I was very excited when I heard about the launch of Amazon Transcribe and Amazon Comprehend. These machine learning (ML) application services provide pre-trained deep learning-based models as ready-to-use APIs. Amazon Transcribe performs automatic speech recognition(ASR) to transcribes audio into text. Amazon Comprehend provides a range of natural language processing (NLP) services such as entity extraction and sentiment analysis. With the help of these two services, you can now quickly put together an architecture that produces this searchable database of podcasts.
In this blog post, I’ll walk you through how you can build a serverless podcast indexing application. When you do a keyword search in this application, it will show you which episodes your keyword appears in and where it appears in the full text transcript. It also will give you a link to the spot in the audio where the keyword was mentioned. In addition, it can analyze a specific podcast feed and visualize keywords and entities mentioned across episodes in that feed. For example, you can use it to compare the frequency of episodes that mention “containers” compared to “serverless”. Furthermore, after an index is built, there are many things you can build on top of this data to further extend this application. For example, you may apply machine learning algorithms to build a podcast recommendation engine, so that the podcasts you like the most can be used to identify others that you might find interesting.

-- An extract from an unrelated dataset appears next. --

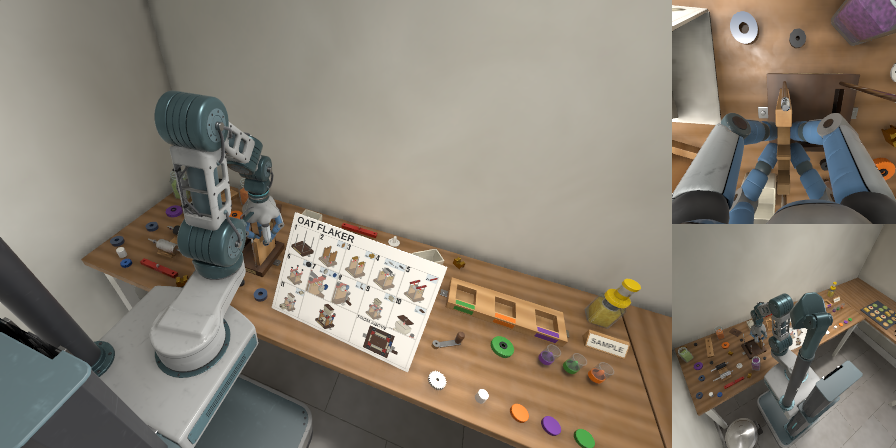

Note: This demo is designed to stay within the limits of the AWS Free Tier for AWS Lambda, AWS Step Functions, Amazon Elasticsearch Service (Amazon ES), and Amazon Transcribe. As of this writing, if your account is not eligible for the Free Tier, running a single transcribe job and running the Elasticsearch cluster for about 2 hours will generate less than $2.00 in charges.

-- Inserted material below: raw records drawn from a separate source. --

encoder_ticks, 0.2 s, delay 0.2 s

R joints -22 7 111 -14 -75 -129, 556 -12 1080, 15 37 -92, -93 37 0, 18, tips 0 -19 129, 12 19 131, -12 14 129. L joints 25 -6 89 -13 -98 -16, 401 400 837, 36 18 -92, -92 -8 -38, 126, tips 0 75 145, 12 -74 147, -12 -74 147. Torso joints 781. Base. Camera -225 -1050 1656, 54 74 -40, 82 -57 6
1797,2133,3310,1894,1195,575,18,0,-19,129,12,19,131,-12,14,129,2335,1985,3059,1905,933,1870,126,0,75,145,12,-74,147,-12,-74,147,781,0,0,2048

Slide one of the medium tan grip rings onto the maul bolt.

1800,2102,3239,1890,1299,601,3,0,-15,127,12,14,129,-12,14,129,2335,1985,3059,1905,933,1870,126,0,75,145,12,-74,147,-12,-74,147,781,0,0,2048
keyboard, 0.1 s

Here’s a high-level diagram of the architecture:
A quick overview of the AWS services used in this application:
- Amazon Transcribe: Converts the audio files into a text transcription, including the timestamp of each word spoken. The demo also uses two cool features of Amazon Transcribe: speaker identification and custom vocabularies.

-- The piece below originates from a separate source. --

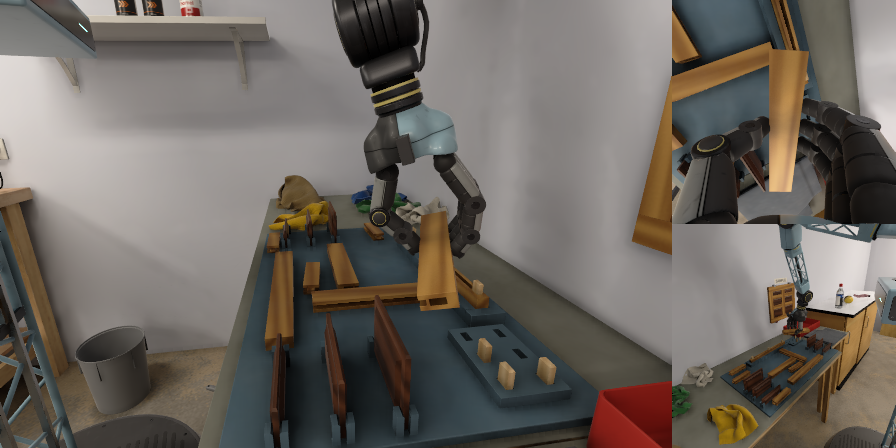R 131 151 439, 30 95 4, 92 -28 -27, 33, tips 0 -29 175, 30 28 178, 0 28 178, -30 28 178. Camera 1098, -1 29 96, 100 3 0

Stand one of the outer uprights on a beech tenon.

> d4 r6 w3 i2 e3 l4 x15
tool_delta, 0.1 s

- Amazon Comprehend: Find insights and relationships in text using natural language processing (NLP). It can extract key phrases, places, people, brands, and events.
- AWS Step Functions: Coordinates the workflow of processing the podcasts and scheduling Lambda functions.
- AWS Lambda: Provides a serverless compute platform to handle the application logic, in this case written in Python.
- Amazon Elasticsearch Service: Provides a managed Elasticsearch cluster for searching the podcast transcripts.
- Amazon Cognito: Provides user authentication for the Kibana user interface to Amazon ES.
- AWS CloudFormation: Provides infrastructure as code in the AWS environment to simplify the deployment of the components.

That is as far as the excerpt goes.